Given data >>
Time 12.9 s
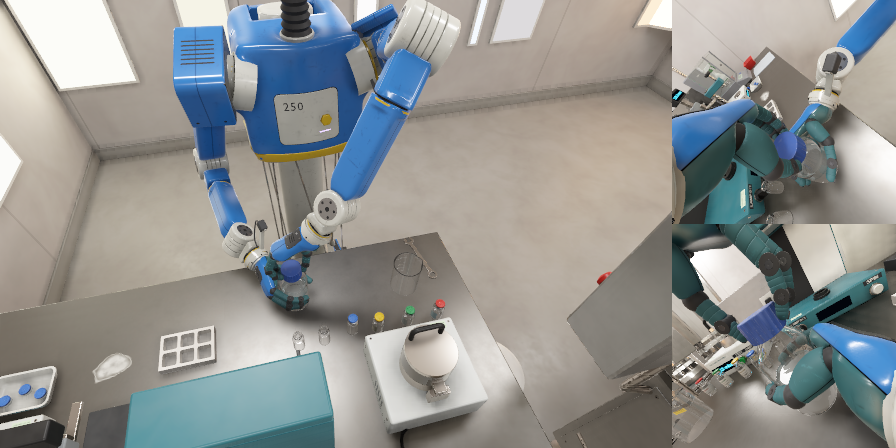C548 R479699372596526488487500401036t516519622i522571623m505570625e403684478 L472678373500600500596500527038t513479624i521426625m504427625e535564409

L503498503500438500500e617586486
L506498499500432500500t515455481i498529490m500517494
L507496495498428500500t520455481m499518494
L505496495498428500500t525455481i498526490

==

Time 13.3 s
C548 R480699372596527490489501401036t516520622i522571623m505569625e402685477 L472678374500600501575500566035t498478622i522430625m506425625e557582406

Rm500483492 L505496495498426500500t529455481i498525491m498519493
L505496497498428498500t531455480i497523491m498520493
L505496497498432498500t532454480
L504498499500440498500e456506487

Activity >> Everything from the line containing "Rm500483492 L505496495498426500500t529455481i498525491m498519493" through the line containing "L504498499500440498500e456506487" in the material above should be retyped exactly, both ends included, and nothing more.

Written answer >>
Rm500483492 L505496495498426500500t529455481i498525491m498519493
L505496497498428498500t531455480i497523491m498520493
L505496497498432498500t532454480
L504498499500440498500e456506487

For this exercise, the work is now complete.